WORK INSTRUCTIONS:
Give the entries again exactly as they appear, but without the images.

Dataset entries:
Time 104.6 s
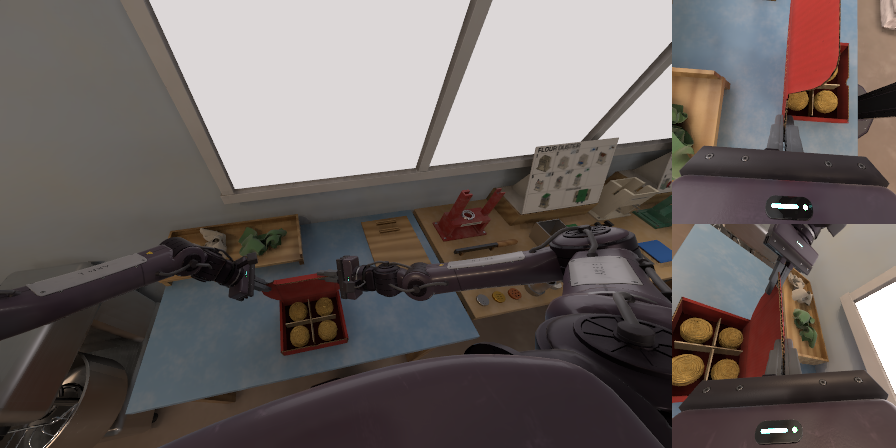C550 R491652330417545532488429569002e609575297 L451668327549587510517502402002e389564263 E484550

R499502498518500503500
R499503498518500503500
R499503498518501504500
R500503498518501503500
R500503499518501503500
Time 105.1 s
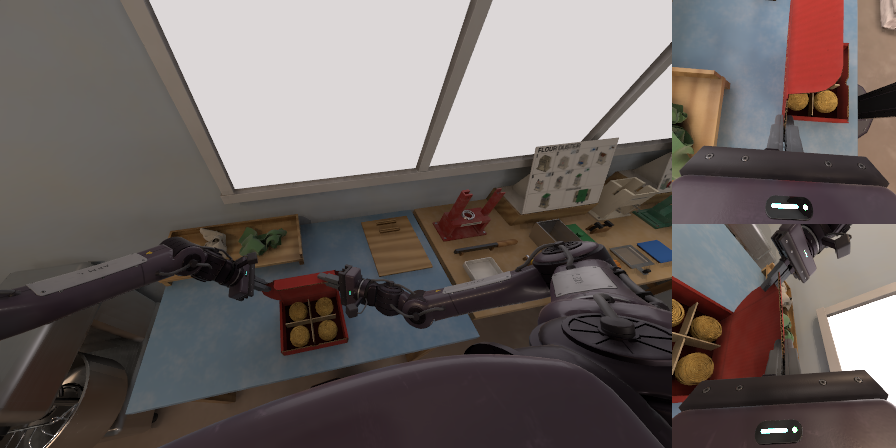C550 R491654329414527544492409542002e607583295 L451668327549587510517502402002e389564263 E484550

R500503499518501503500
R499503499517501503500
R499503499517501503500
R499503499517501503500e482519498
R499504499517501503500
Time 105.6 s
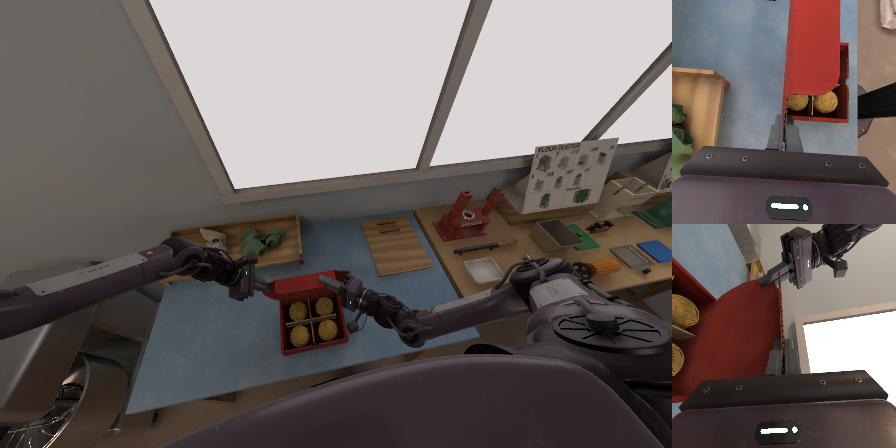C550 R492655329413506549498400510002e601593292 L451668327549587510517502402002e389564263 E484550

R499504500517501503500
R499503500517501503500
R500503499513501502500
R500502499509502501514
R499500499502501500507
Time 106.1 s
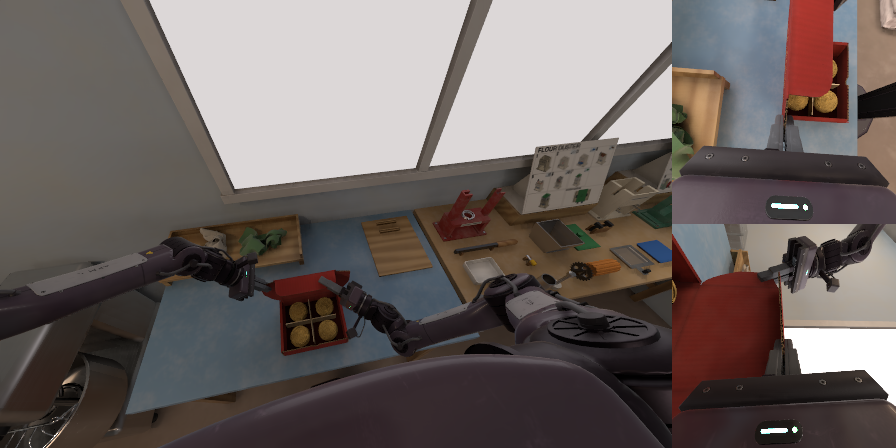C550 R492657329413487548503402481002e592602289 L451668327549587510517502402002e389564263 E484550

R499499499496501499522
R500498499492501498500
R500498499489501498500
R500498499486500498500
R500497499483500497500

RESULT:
Time 104.6 s
C550 R491652330417545532488429569002e609575297 L451668327549587510517502402002e389564263 E484550

R499502498518500503500
R499503498518500503500
R499503498518501504500
R500503498518501503500
R500503499518501503500
Time 105.1 s
C550 R491654329414527544492409542002e607583295 L451668327549587510517502402002e389564263 E484550

R500503499518501503500
R499503499517501503500
R499503499517501503500
R499503499517501503500e482519498
R499504499517501503500
Time 105.6 s
C550 R492655329413506549498400510002e601593292 L451668327549587510517502402002e389564263 E484550

R499504500517501503500
R499503500517501503500
R500503499513501502500
R500502499509502501514
R499500499502501500507
Time 106.1 s
C550 R492657329413487548503402481002e592602289 L451668327549587510517502402002e389564263 E484550

R499499499496501499522
R500498499492501498500
R500498499489501498500
R500498499486500498500
R500497499483500497500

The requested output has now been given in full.